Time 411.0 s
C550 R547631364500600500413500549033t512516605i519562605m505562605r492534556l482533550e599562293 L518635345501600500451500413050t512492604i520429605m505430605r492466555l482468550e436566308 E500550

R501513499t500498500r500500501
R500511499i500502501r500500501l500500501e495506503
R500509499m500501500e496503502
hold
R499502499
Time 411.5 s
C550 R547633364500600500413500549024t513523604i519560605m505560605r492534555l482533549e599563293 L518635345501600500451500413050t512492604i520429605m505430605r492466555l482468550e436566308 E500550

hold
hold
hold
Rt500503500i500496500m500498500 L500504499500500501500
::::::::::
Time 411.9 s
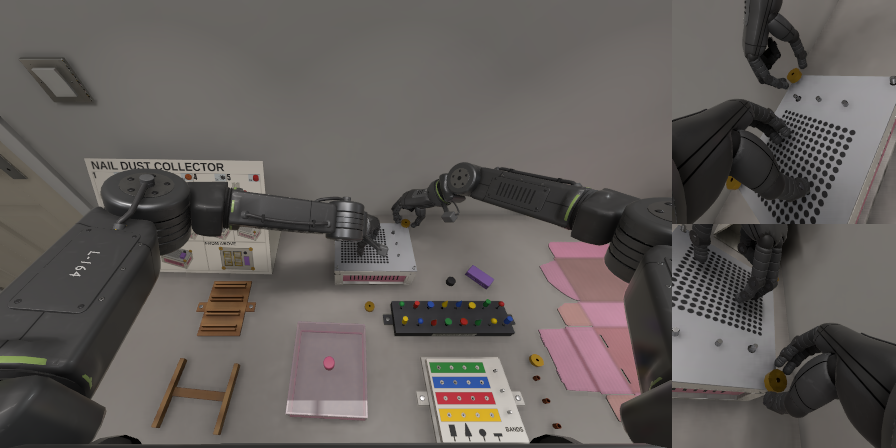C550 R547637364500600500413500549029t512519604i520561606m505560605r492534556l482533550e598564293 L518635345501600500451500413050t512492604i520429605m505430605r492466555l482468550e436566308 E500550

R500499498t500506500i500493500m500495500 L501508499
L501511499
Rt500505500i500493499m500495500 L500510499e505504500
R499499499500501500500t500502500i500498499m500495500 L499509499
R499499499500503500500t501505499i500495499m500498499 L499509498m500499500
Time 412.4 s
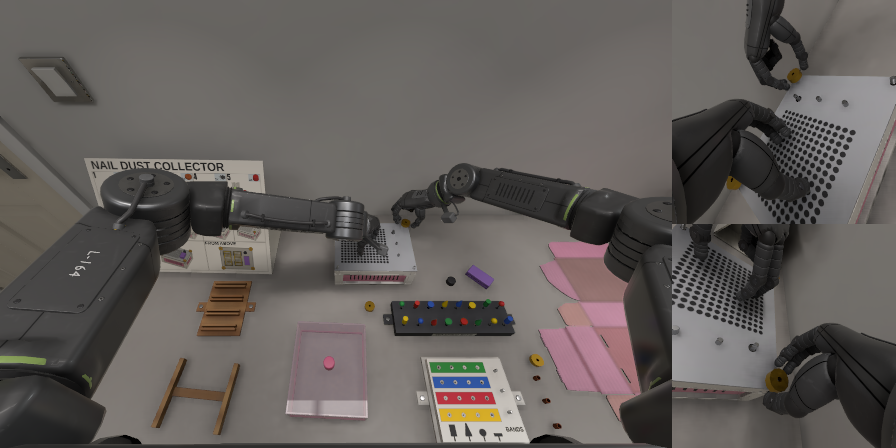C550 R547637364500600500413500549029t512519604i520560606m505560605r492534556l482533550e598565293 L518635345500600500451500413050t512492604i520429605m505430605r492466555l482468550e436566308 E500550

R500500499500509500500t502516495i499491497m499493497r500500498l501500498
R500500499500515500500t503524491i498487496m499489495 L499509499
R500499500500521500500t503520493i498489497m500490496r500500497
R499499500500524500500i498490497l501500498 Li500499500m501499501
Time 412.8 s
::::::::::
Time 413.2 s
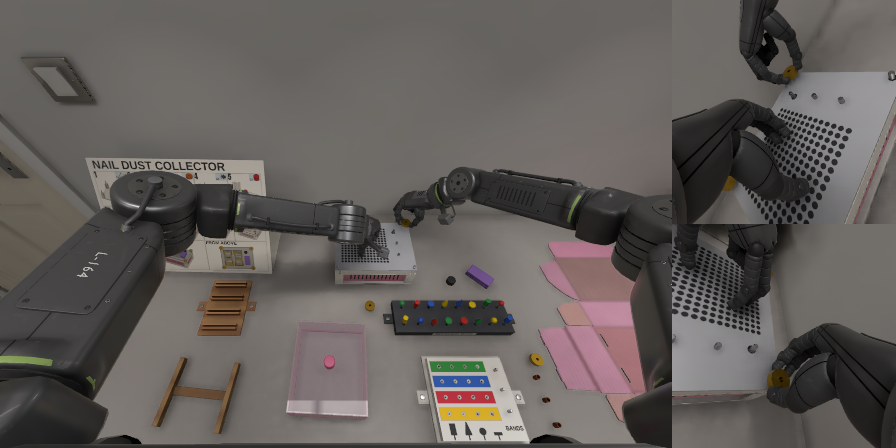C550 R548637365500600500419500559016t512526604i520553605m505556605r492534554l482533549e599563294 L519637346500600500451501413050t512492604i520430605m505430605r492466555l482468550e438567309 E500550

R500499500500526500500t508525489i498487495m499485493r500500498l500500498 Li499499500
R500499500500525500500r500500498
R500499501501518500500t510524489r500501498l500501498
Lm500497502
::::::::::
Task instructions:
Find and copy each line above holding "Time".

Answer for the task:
Time 411.0 s
Time 411.5 s
Time 411.9 s
Time 412.4 s
Time 412.8 s
Time 413.2 s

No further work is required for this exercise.